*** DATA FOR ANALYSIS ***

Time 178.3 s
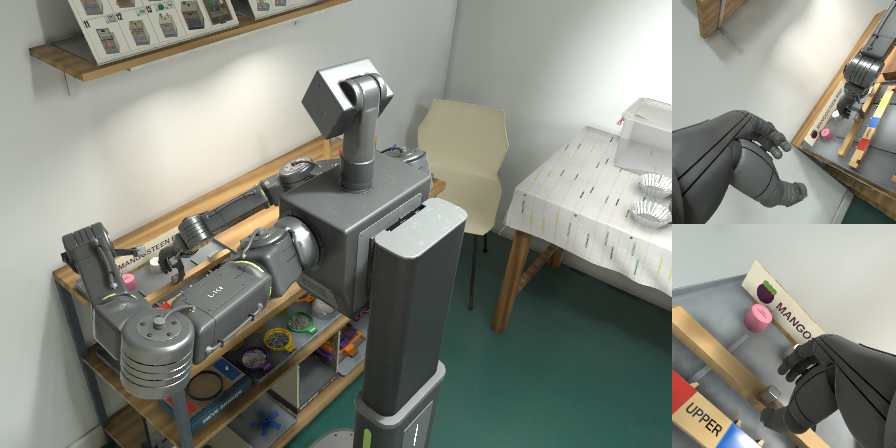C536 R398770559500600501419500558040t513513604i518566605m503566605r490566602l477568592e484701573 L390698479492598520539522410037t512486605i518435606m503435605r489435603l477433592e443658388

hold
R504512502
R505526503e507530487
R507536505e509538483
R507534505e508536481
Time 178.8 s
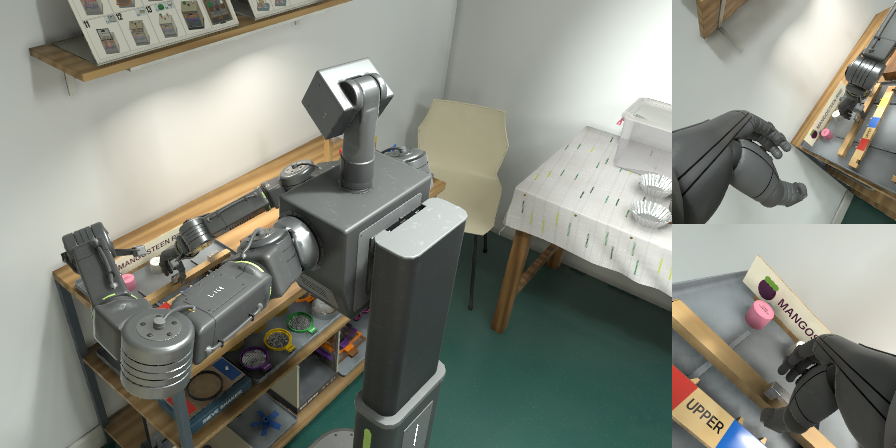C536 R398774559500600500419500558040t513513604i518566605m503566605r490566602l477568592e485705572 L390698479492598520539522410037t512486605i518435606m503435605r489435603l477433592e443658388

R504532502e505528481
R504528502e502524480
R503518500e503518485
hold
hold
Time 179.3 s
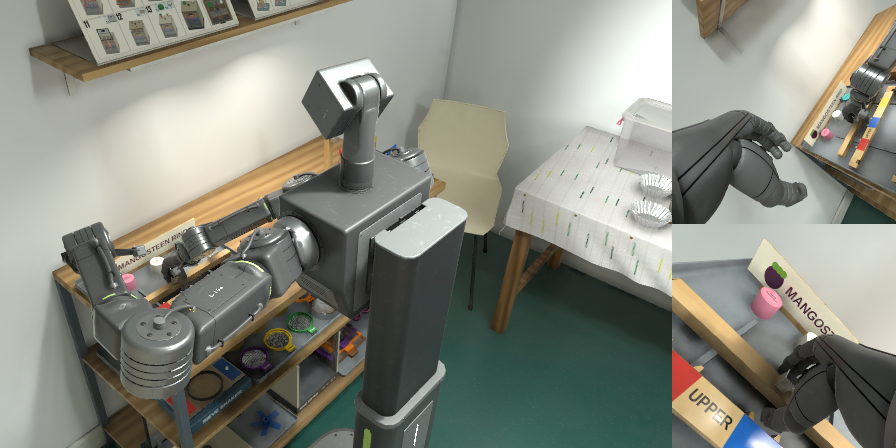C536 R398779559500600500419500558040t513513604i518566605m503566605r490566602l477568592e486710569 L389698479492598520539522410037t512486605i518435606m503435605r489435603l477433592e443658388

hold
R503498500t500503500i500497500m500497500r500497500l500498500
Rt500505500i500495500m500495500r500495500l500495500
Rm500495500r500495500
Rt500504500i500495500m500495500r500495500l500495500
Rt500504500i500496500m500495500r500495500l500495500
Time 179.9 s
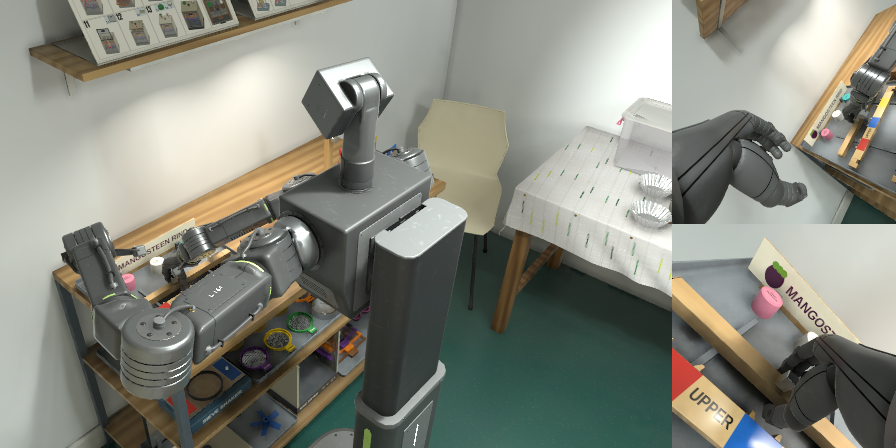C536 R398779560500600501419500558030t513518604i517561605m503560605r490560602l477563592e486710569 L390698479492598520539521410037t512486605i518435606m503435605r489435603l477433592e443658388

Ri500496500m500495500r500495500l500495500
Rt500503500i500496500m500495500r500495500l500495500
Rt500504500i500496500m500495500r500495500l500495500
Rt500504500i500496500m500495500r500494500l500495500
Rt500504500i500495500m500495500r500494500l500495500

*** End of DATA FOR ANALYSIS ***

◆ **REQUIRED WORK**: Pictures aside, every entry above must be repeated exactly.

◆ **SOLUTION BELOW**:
Time 178.3 s
C536 R398770559500600501419500558040t513513604i518566605m503566605r490566602l477568592e484701573 L390698479492598520539522410037t512486605i518435606m503435605r489435603l477433592e443658388

hold
R504512502
R505526503e507530487
R507536505e509538483
R507534505e508536481
Time 178.8 s
C536 R398774559500600500419500558040t513513604i518566605m503566605r490566602l477568592e485705572 L390698479492598520539522410037t512486605i518435606m503435605r489435603l477433592e443658388

R504532502e505528481
R504528502e502524480
R503518500e503518485
hold
hold
Time 179.3 s
C536 R398779559500600500419500558040t513513604i518566605m503566605r490566602l477568592e486710569 L389698479492598520539522410037t512486605i518435606m503435605r489435603l477433592e443658388

hold
R503498500t500503500i500497500m500497500r500497500l500498500
Rt500505500i500495500m500495500r500495500l500495500
Rm500495500r500495500
Rt500504500i500495500m500495500r500495500l500495500
Rt500504500i500496500m500495500r500495500l500495500
Time 179.9 s
C536 R398779560500600501419500558030t513518604i517561605m503560605r490560602l477563592e486710569 L390698479492598520539521410037t512486605i518435606m503435605r489435603l477433592e443658388

Ri500496500m500495500r500495500l500495500
Rt500503500i500496500m500495500r500495500l500495500
Rt500504500i500496500m500495500r500495500l500495500
Rt500504500i500496500m500495500r500494500l500495500
Rt500504500i500495500m500495500r500494500l500495500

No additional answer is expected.